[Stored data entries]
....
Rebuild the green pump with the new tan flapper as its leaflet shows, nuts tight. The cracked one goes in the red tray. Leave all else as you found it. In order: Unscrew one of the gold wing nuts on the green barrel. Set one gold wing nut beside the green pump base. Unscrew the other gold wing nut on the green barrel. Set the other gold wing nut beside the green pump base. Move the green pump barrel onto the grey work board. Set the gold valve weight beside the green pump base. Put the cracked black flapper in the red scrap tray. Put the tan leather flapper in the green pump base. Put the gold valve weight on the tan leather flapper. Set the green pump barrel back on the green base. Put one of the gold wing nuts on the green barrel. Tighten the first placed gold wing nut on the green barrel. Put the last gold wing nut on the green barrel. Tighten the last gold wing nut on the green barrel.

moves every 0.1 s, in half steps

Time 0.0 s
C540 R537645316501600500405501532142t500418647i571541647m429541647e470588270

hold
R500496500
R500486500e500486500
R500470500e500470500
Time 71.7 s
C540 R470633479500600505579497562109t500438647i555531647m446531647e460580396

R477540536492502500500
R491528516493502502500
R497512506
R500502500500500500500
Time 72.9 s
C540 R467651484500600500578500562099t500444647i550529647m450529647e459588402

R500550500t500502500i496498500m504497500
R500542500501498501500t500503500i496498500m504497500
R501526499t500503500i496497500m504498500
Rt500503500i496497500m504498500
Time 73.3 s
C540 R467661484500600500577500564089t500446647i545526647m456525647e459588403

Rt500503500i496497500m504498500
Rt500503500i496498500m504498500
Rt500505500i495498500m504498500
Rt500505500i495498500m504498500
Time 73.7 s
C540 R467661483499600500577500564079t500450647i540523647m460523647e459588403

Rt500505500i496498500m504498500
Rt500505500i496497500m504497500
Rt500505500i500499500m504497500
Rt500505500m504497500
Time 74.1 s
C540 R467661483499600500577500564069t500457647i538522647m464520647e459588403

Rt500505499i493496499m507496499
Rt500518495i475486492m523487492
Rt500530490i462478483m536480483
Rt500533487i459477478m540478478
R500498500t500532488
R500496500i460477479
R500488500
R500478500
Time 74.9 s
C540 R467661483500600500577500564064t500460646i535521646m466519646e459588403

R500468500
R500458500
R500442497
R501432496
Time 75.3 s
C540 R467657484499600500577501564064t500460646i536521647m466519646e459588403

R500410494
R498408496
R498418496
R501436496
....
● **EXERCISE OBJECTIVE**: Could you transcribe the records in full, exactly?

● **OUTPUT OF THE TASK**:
Rebuild the green pump with the new tan flapper as its leaflet shows, nuts tight. The cracked one goes in the red tray. Leave all else as you found it. In order: Unscrew one of the gold wing nuts on the green barrel. Set one gold wing nut beside the green pump base. Unscrew the other gold wing nut on the green barrel. Set the other gold wing nut beside the green pump base. Move the green pump barrel onto the grey work board. Set the gold valve weight beside the green pump base. Put the cracked black flapper in the red scrap tray. Put the tan leather flapper in the green pump base. Put the gold valve weight on the tan leather flapper. Set the green pump barrel back on the green base. Put one of the gold wing nuts on the green barrel. Tighten the first placed gold wing nut on the green barrel. Put the last gold wing nut on the green barrel. Tighten the last gold wing nut on the green barrel.

moves every 0.1 s, in half steps

Time 0.0 s
C540 R537645316501600500405501532142t500418647i571541647m429541647e470588270

hold
R500496500
R500486500e500486500
R500470500e500470500
Time 71.7 s
C540 R470633479500600505579497562109t500438647i555531647m446531647e460580396

R477540536492502500500
R491528516493502502500
R497512506
R500502500500500500500
Time 72.9 s
C540 R467651484500600500578500562099t500444647i550529647m450529647e459588402

R500550500t500502500i496498500m504497500
R500542500501498501500t500503500i496498500m504497500
R501526499t500503500i496497500m504498500
Rt500503500i496497500m504498500
Time 73.3 s
C540 R467661484500600500577500564089t500446647i545526647m456525647e459588403

Rt500503500i496497500m504498500
Rt500503500i496498500m504498500
Rt500505500i495498500m504498500
Rt500505500i495498500m504498500
Time 73.7 s
C540 R467661483499600500577500564079t500450647i540523647m460523647e459588403

Rt500505500i496498500m504498500
Rt500505500i496497500m504497500
Rt500505500i500499500m504497500
Rt500505500m504497500
Time 74.1 s
C540 R467661483499600500577500564069t500457647i538522647m464520647e459588403

Rt500505499i493496499m507496499
Rt500518495i475486492m523487492
Rt500530490i462478483m536480483
Rt500533487i459477478m540478478
R500498500t500532488
R500496500i460477479
R500488500
R500478500
Time 74.9 s
C540 R467661483500600500577500564064t500460646i535521646m466519646e459588403

R500468500
R500458500
R500442497
R501432496
Time 75.3 s
C540 R467657484499600500577501564064t500460646i536521647m466519646e459588403

R500410494
R498408496
R498418496
R501436496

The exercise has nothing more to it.